Together, the whole world—including the EU and the IMF—faces a clear question. How will history judge our response to this crisis?
Will history say we presided over the great reversal that brought more poverty, more fragmentation, and less trade?
Or will history say we marshalled a great reset, and a great renewal on a massive scale?
Here, the European Union has championed a strong sense of solidarity and a strong sense that the recovery is coming.
As a former budget commissioner, I believe this is a key moment when the European dream is becoming reality because Europe is standing together to put forward a fiscal support package of the magnitude required to help countries cope with the pandemic and its economic fallout.
This is money that Europe will get from markets based on its strength, and that it will distribute to member states on the basis of their needs.
And I want to say clearly – it is not just about the money. It is a chance for Europe to restart its convergence engine, which has been stalling since the global financial crisis.
It is a chance for Europe to exercise leadership. And it is a chance not to be missed.
So how do I envisage the recovery for Europe?
First, I see that Europe must take a very bold step to overcome the gap that has grown in digital. European citizens and businesses have been falling behind and this cannot continue.
We know what Europe needs to do—it needs to invest in digital skills and infrastructure, to adopt a ‘digital first’ attitude in everything, including digital government as has been done in Estonia.
Europe must take this chance and help European businesses to stay alongside their peers in the digital space—because if this moment is missed, Europe will miss out on future growth opportunities.
Secondly, it is a unique chance for Europe to continue its pre-pandemic path towards low-carbon, climate-resilient growth. This can foster job rich growth.
We will have lots of low-skilled workers in need of jobs, so we must invest in labour-intensive programs that are also green—such as reforestation, insulating buildings, and urban renewal. These can help absorb part of the labour surplus. These investments would also help us build the businesses of tomorrow.

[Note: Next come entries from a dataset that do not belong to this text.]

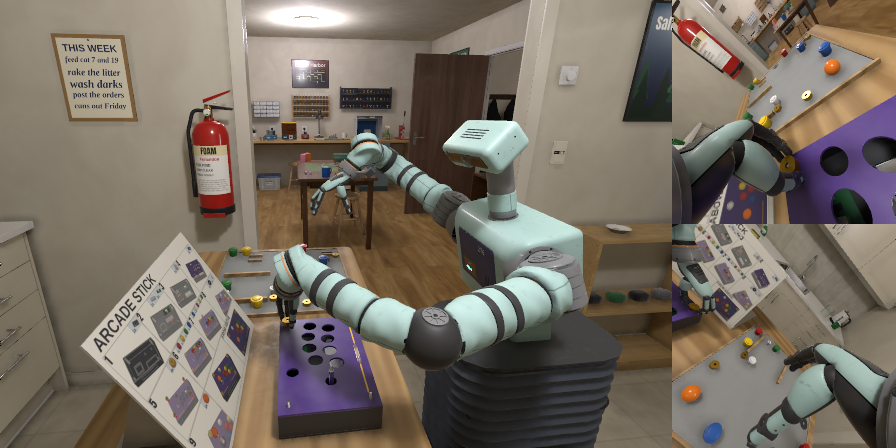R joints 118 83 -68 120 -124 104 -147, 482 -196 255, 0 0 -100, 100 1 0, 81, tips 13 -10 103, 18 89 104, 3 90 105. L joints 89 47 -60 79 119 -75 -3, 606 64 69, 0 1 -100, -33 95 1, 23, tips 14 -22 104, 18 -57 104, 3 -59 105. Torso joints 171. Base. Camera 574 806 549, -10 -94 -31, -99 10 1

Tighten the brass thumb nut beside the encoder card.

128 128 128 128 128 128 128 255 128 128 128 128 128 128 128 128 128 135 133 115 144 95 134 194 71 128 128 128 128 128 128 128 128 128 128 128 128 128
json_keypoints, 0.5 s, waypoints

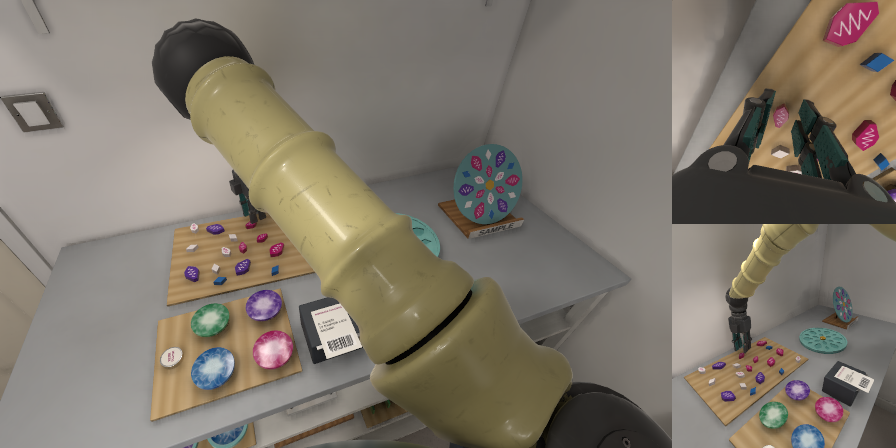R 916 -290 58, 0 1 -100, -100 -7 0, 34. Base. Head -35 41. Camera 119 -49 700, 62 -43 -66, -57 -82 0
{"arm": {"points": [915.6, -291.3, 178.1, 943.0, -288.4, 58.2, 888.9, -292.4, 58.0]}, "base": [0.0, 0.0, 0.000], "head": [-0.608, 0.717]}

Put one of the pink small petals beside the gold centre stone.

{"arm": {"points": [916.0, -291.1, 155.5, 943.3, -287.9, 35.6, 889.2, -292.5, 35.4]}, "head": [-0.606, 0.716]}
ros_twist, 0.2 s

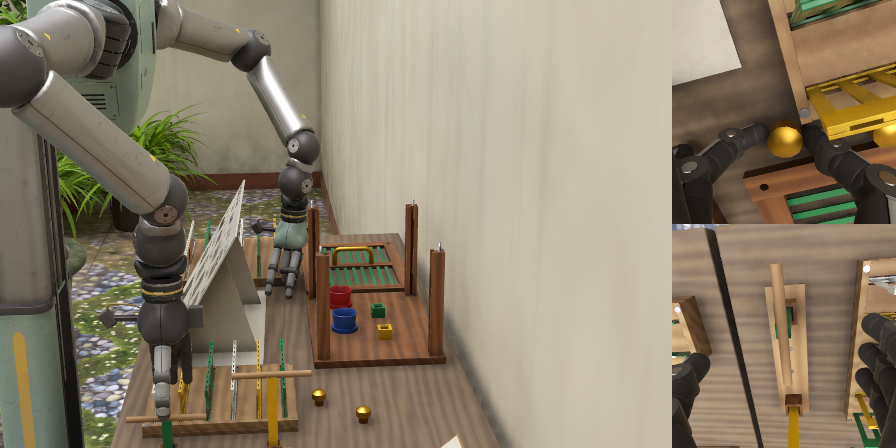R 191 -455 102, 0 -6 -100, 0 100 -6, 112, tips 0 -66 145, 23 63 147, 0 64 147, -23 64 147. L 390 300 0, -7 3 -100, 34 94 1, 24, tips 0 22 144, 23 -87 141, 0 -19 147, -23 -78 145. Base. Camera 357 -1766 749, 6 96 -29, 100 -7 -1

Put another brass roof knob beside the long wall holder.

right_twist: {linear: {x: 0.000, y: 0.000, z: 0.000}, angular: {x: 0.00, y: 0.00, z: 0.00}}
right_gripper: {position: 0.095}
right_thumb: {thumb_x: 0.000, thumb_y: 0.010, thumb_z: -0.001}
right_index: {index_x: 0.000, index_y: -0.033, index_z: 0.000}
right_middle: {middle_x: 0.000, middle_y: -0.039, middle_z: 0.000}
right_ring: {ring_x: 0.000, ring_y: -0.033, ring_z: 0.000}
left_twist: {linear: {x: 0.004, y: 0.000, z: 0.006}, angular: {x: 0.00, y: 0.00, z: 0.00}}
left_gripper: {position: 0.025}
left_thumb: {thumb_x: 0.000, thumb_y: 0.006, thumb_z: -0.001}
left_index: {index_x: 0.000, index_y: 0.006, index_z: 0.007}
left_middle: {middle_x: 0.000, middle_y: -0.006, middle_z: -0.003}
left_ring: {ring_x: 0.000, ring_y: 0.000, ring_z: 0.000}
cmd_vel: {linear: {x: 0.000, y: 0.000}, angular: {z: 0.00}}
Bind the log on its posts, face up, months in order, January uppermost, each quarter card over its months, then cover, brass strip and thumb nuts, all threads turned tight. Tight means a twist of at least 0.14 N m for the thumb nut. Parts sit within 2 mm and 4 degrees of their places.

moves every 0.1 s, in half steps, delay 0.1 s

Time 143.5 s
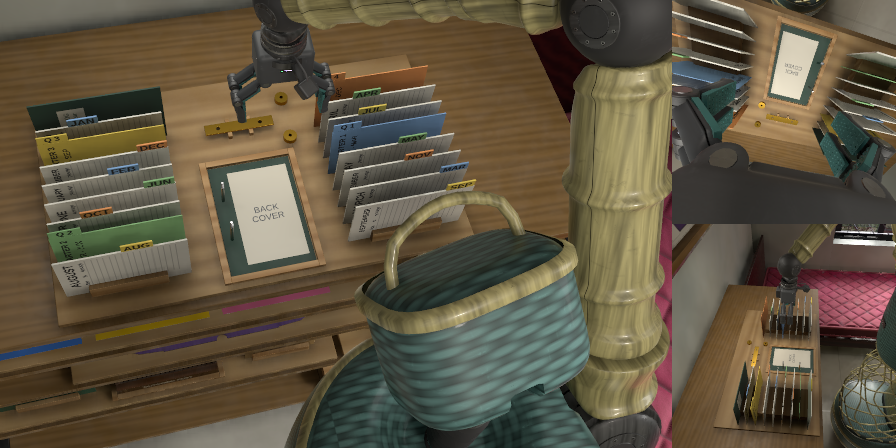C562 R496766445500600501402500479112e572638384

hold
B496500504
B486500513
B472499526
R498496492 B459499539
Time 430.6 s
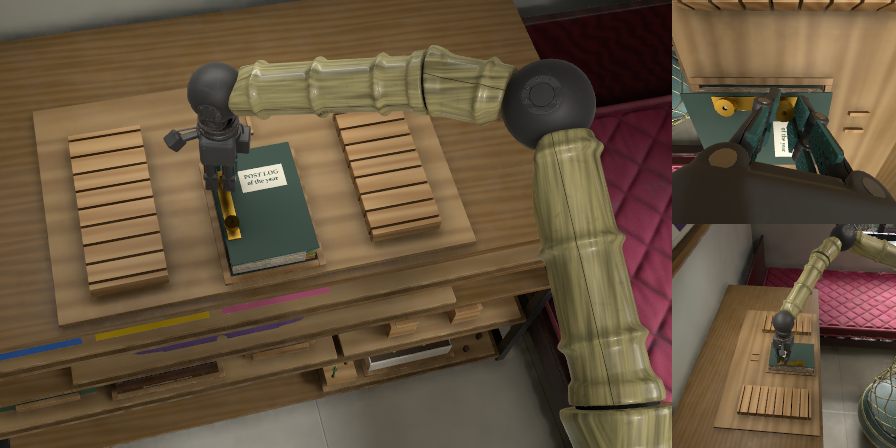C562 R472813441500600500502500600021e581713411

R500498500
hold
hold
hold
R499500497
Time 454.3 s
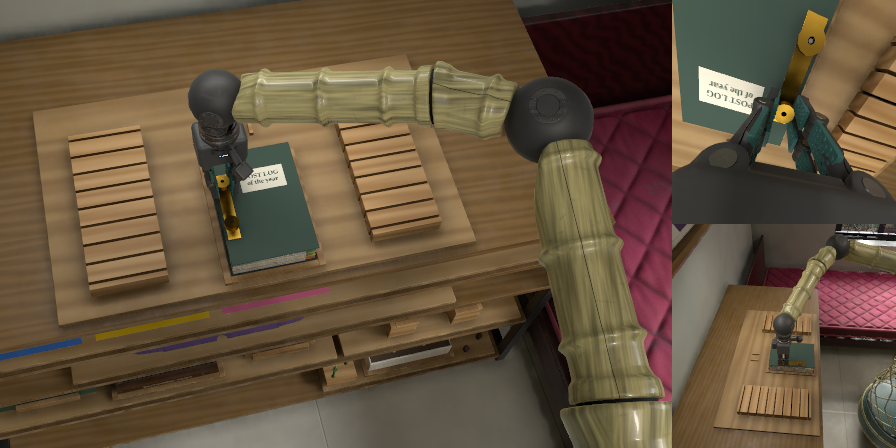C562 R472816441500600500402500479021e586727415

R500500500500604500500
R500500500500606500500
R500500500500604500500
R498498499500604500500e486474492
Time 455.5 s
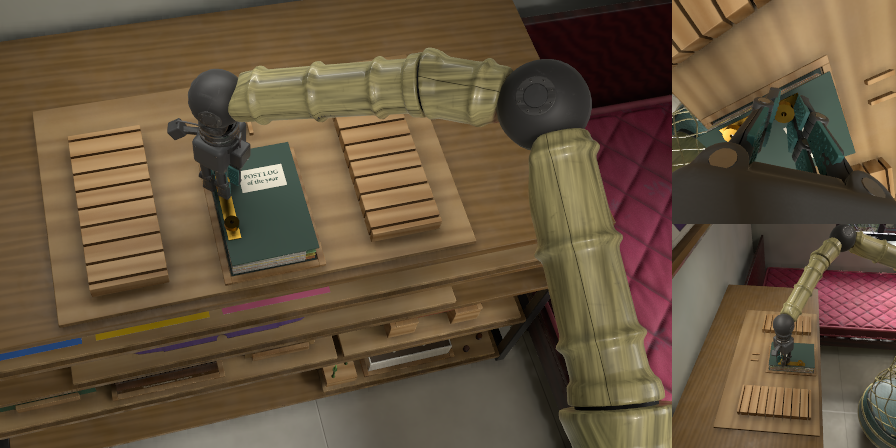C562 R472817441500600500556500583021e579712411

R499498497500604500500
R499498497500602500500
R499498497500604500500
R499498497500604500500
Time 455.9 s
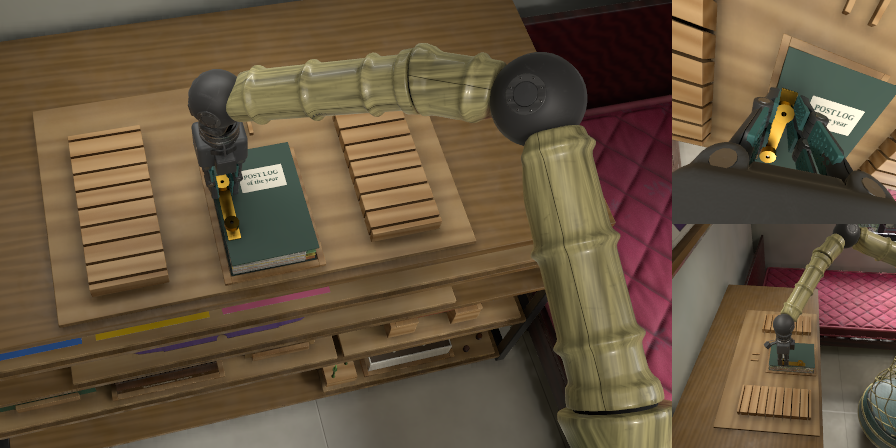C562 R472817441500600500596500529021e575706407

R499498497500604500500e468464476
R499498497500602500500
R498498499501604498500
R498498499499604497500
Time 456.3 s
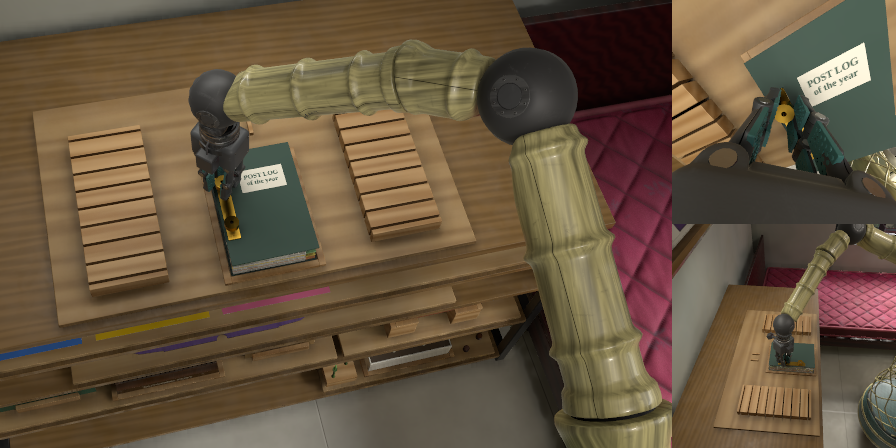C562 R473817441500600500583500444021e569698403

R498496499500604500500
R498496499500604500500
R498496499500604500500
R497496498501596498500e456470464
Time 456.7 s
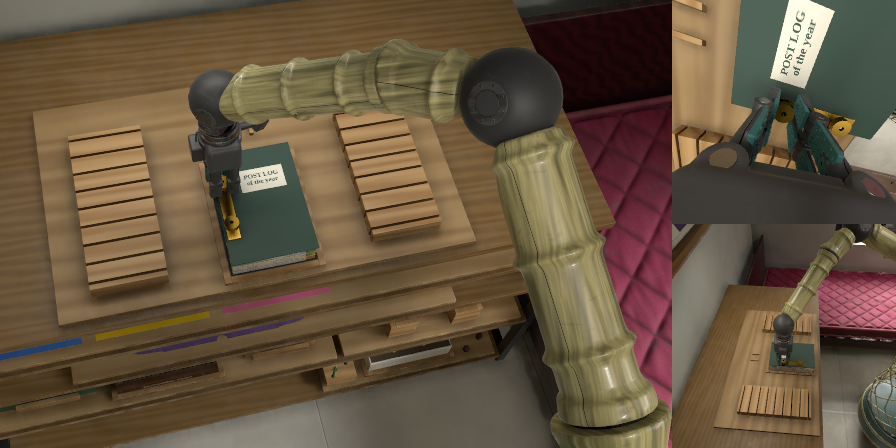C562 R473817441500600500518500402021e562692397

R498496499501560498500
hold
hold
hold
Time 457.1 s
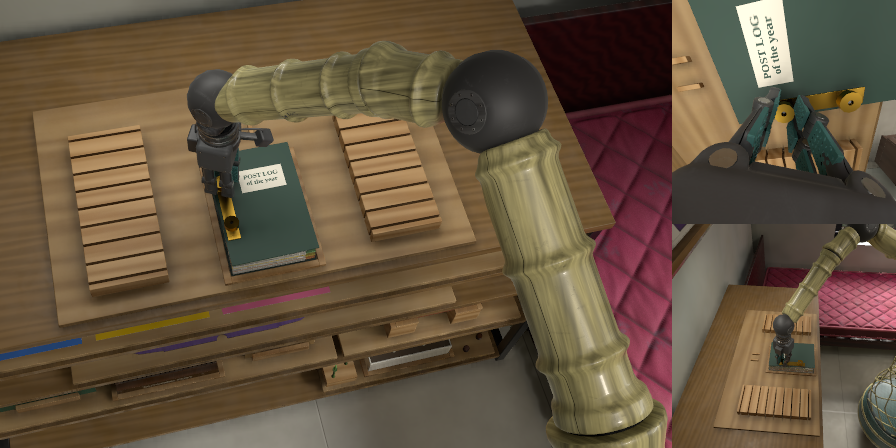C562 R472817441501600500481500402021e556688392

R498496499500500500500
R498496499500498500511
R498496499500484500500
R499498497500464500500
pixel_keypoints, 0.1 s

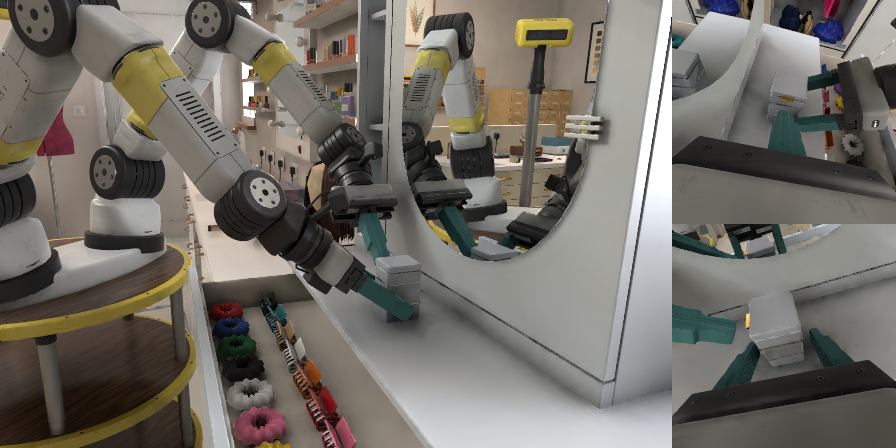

I have been asked—why shouldn’t countries go back to the dirty industries of the pre-pandemic era? My answer is that we should not rebuild the economy of yesterday when we can build the economy of tomorrow.
Third, Europe has been backpedalling in terms of inequality and poverty eradication
After the Global Financial Crisis, the world strengthened the resilience of the banking system in such a way that it is much better positioned to withstand the current crisis. Today, we must strengthen the resilience of the people by investing in human capital or Europe will miss a great opportunity.
One of the most dramatic reversals in European history has been how Europe started slipping back in education.
Investing in education does not bring immediate benefits. But without radical reform and investment in education systems, no country can hope to compete effectively in the economy of tomorrow.